Many top 15-ranked universities had a drop-off in senior female academics, and a lot of them had these kinds of programs specifically targeted to women, and yet, still, only 20-30 percent of their senior faculty are females. So it’s a step in the right direction, but we just can’t sit on our laurels, having received an Athena SWAN Silver Award—we have to keep revisiting the issue.
What advice do you have for young female researchers, knowing that there is this leaky pipeline in academia, which can be quite discouraging?
Don’t be put off by that at all, but recognize that there are gender differences; however, the world is changing and is more supportive. But one thing that can never change is nature, and if you are considering a family, that will have an impact. I’m not saying it’s a negative impact, but it will have an impact on your career, and so women need to think about it.
I can only hope that in the future there will be a societal norm for partners to take parental leave so women have more of a choice as to how much time they take out from their careers, and that the work environment is more family friendly to everyone, not just women.
We all know that you have to put a lot of time, work, and effort into your career, and that is incredibly rewarding, but it shouldn’t have to be to the detriment of your personal life. So I hope that things will change. It looks like things are going in the right direction.
You previously participated in the PRF Correspondents program at the North American Pain School (NAPS) and have said it had a positive impact on your career. For those interested in becoming more engaged in science communication, what value do you see in it?
There are two parts to science communication. One is communicating about science with other scientists, and the other is communicating with patients and the general public. As a clinician, I thought I was pretty good at communicating with my patients, but it turns out I’m not very good at that.
There’s a big push in the UK to get patient and public involvement even at the grant writing stage, and I have a fantastic patient partner who’s worked with me on a couple of grants, and completely changed the way I’ve designed experiments and how I plan to disseminate results. I’ve been blown away by the interest that patients have, and their desire and willingness to take part in research, and spend time helping us with it.
I don’t think pain patients are unique in this, but they are certainly a very motivated group because they recognize that their pain is not being treated well and that there’s a big clinical need. Our lab now has a patient focus group that we can go to whenever we have ideas to bounce off them. I’ve been quite astounded at how that’s changed my research.
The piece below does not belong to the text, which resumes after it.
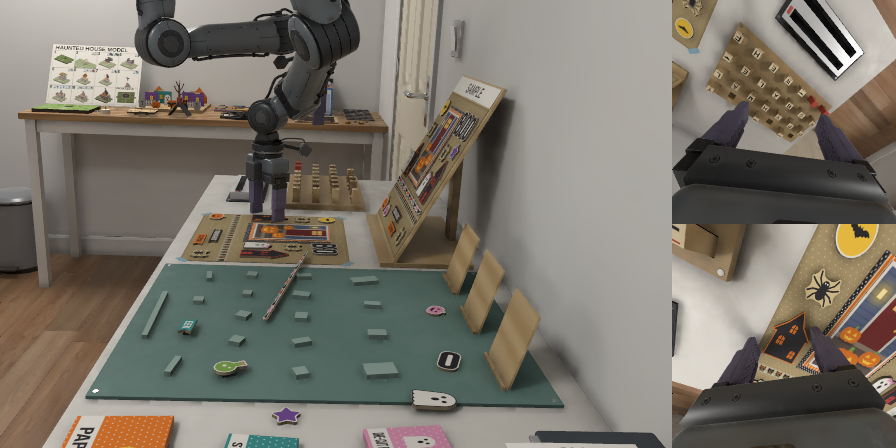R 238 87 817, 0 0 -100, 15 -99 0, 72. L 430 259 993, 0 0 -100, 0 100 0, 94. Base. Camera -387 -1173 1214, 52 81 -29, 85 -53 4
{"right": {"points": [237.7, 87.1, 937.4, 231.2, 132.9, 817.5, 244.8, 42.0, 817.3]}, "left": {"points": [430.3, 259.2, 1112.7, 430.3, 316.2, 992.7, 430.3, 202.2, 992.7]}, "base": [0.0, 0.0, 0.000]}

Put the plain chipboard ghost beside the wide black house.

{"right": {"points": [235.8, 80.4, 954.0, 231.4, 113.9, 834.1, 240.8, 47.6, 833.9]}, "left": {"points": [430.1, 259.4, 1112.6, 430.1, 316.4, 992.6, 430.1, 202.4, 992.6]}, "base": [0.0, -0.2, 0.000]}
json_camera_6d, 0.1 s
In terms of disseminating the results from my PhD, I haven’t actually done that in a publicly digestible format as yet. But it’s not something I want to rush out. I want to consult with our patient focus group and make sure that it’s in a format that they want to look at—that it is understandable and reaches as many people as possible.
It’s been a real eye-opener doing science communication. We’ve also made a video to try to communicate more with other researchers about what our lab does. I showed it to the patients and they didn’t like it. So I think we’re going to have to revisit that or think about our target audience for that a little bit more.
Danielle Perro is a DPhil candidate at the University of Oxford, UK.